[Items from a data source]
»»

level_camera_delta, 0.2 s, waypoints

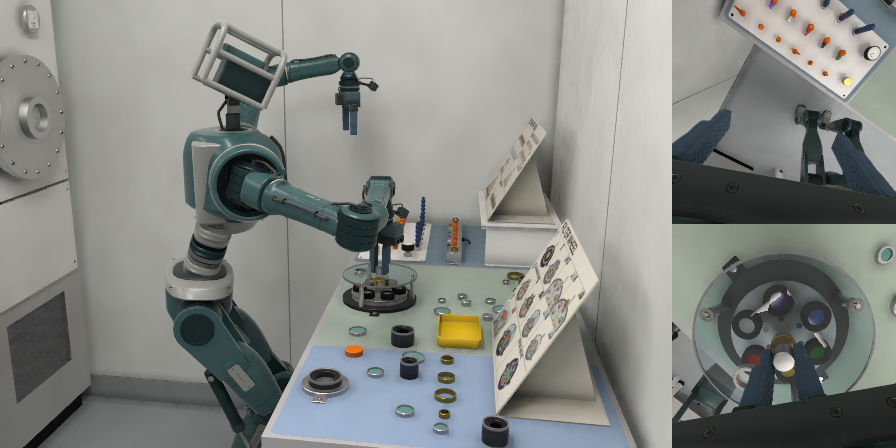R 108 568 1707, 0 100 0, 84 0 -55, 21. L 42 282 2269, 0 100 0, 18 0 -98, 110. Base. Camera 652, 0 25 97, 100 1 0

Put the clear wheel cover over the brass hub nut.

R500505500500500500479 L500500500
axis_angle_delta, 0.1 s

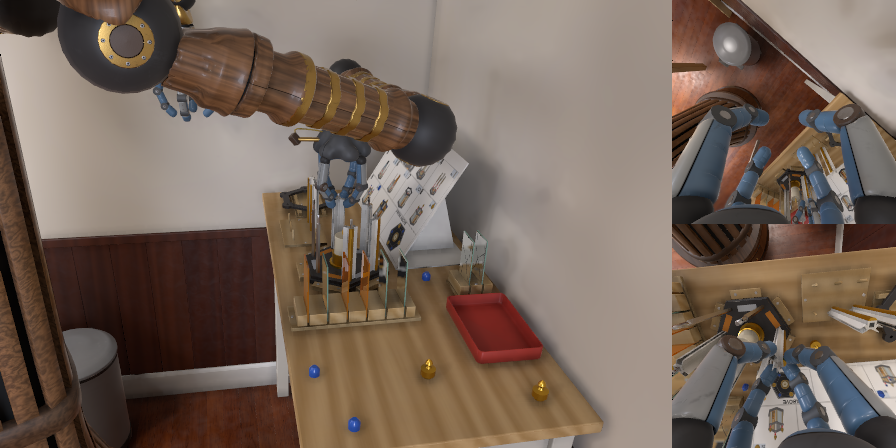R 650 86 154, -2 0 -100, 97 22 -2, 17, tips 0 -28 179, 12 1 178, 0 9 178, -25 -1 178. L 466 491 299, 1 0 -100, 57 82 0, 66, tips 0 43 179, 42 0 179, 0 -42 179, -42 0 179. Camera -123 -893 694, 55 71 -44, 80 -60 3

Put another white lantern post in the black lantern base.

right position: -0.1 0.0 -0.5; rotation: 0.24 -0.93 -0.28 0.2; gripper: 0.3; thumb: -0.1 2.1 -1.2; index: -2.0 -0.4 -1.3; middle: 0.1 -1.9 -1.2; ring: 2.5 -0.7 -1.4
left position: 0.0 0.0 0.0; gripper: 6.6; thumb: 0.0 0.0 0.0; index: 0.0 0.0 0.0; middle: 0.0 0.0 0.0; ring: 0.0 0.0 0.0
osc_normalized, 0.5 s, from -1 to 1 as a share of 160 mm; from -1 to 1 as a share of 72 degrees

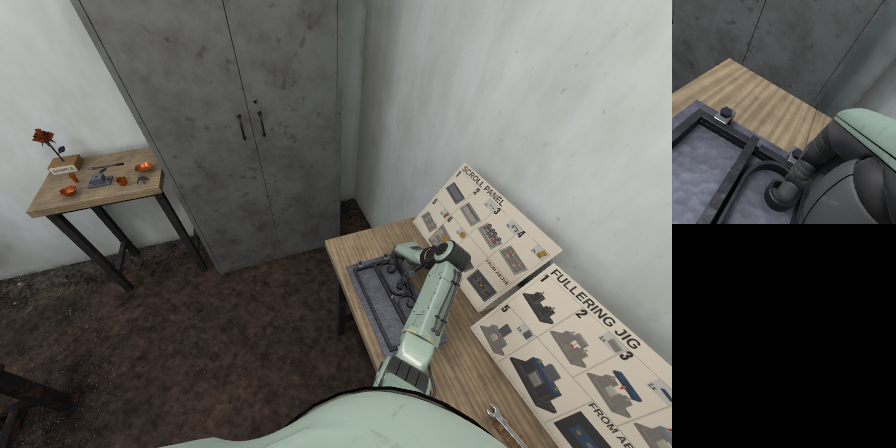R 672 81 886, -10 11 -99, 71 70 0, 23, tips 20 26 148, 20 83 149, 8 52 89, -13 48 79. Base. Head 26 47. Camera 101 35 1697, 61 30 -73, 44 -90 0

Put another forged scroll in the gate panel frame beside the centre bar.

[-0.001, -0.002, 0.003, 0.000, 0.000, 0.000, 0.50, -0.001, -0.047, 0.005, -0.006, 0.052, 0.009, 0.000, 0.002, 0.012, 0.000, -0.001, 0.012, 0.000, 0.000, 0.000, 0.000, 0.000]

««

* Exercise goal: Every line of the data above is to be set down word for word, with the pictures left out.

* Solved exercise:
level_camera_delta, 0.2 s, waypoints

R 108 568 1707, 0 100 0, 84 0 -55, 21. L 42 282 2269, 0 100 0, 18 0 -98, 110. Base. Camera 652, 0 25 97, 100 1 0

Put the clear wheel cover over the brass hub nut.

R500505500500500500479 L500500500
axis_angle_delta, 0.1 s

R 650 86 154, -2 0 -100, 97 22 -2, 17, tips 0 -28 179, 12 1 178, 0 9 178, -25 -1 178. L 466 491 299, 1 0 -100, 57 82 0, 66, tips 0 43 179, 42 0 179, 0 -42 179, -42 0 179. Camera -123 -893 694, 55 71 -44, 80 -60 3

Put another white lantern post in the black lantern base.

right position: -0.1 0.0 -0.5; rotation: 0.24 -0.93 -0.28 0.2; gripper: 0.3; thumb: -0.1 2.1 -1.2; index: -2.0 -0.4 -1.3; middle: 0.1 -1.9 -1.2; ring: 2.5 -0.7 -1.4
left position: 0.0 0.0 0.0; gripper: 6.6; thumb: 0.0 0.0 0.0; index: 0.0 0.0 0.0; middle: 0.0 0.0 0.0; ring: 0.0 0.0 0.0
osc_normalized, 0.5 s, from -1 to 1 as a share of 160 mm; from -1 to 1 as a share of 72 degrees

R 672 81 886, -10 11 -99, 71 70 0, 23, tips 20 26 148, 20 83 149, 8 52 89, -13 48 79. Base. Head 26 47. Camera 101 35 1697, 61 30 -73, 44 -90 0

Put another forged scroll in the gate panel frame beside the centre bar.

[-0.001, -0.002, 0.003, 0.000, 0.000, 0.000, 0.50, -0.001, -0.047, 0.005, -0.006, 0.052, 0.009, 0.000, 0.002, 0.012, 0.000, -0.001, 0.012, 0.000, 0.000, 0.000, 0.000, 0.000]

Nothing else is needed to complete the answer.